The episode was not aired in several television markets. PBS member Alabama Public Television opted not to broadcast the episode, showing an Arthur rerun in its place. The network's director of programming, Mike McKenzie, said that the decision was made because some children might watch the episode without their parents, and some children younger than the episode's target demographic might watch the segment. Alabama Public Television had also rejected an episode of Postcards from Buster that depicted a same-sex couple in 2005. Arkansas Educational Television Network similarly did not air the episode on May 13, though they did air the episode several times later that month and in June 2019 on their PBS Kids subchannels in the evening, overnight, and early morning hours. The First United Methodist Church in Birmingham, Alabama, announced that they would show the episode in a public screening that attracted RSVPs from over 100 people.

==Reception==
Gwen Aviles wrote on NBCNews.com that "Mr. Ratburn and the Special Someone" "received overwhelmingly glowing reviews", with some dissenting opinions. Multiple critics praised how the episode treated the reveal that Mr. Ratburn was marrying a man as unremarkable; Helen Armitage in Screen Rant described the segment as groundbreaking for "how without fanfare and matter-of-factly Mr. Ratburn's sexuality is revealed", and Voxs Allegra Frank wrote that the segment "refreshingly avoids presenting it [the wedding] as 'different' or 'non-traditional,' and simply shows that it is worthy of celebration, just like any happy marriage."

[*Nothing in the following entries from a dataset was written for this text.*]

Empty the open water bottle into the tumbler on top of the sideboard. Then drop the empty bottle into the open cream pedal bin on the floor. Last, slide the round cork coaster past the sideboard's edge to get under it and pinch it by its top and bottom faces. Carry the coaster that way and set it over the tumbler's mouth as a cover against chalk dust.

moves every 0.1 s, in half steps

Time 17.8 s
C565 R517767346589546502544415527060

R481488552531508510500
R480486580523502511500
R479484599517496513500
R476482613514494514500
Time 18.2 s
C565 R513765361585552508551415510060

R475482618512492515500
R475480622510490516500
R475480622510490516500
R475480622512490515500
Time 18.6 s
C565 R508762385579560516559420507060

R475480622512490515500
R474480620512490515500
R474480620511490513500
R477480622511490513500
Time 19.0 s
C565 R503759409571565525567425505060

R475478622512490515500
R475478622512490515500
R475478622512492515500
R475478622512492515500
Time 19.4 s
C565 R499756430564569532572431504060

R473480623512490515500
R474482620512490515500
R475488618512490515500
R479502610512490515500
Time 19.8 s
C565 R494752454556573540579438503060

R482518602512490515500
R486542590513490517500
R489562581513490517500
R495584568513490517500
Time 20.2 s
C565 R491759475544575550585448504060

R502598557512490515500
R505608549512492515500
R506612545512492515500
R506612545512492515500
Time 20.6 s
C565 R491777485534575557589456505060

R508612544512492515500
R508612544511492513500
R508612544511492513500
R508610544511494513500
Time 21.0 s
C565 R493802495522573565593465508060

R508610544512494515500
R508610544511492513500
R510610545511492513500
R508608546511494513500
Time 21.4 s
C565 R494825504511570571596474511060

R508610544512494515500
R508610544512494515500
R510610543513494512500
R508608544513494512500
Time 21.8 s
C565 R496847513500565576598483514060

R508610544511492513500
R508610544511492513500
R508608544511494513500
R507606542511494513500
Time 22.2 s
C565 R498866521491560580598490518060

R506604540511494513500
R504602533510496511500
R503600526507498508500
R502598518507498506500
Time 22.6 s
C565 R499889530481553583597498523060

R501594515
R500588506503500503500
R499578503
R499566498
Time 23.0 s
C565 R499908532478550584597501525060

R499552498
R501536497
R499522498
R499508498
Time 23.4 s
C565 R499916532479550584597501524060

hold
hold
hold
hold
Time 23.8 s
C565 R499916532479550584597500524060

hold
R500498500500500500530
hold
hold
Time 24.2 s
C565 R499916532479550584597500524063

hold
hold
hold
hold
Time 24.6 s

The Christian fundamentalist website One Million Moms, meanwhile, initiated a petition that garnered at least 13,000 signatures calling for the episode to be removed from TV schedules for what the organization described as the promotion of same-sex marriage. The segment was nominated at the 31st GLAAD Media Awards in 2020 for Outstanding Kids and Family Programming, losing to The Bravest Knight and High School Musical: The Musical: The Series.

In The Atlantic, Ashley Fetters and Natalie Escobar described the episode as "a poignant moment in children's TV history" considering that LGBTQ characters appeared infrequently in children's programming, and in particular on public-access television. Reactions to the episode were contrasted to reactions to Postcards from Busters "Sugartime!" 14 years prior, which PBS ultimately pulled from its schedule due to pressure from the United States Department of Education, one of the show's funders. Jude Dry in IndieWire said that PBS "fumbled the ball on LGBTQ representation in 2005" for its treatment of "Sugartime!" but found Mr. Ratburn's wedding to be "a quiet moment, but a groundbreaking one".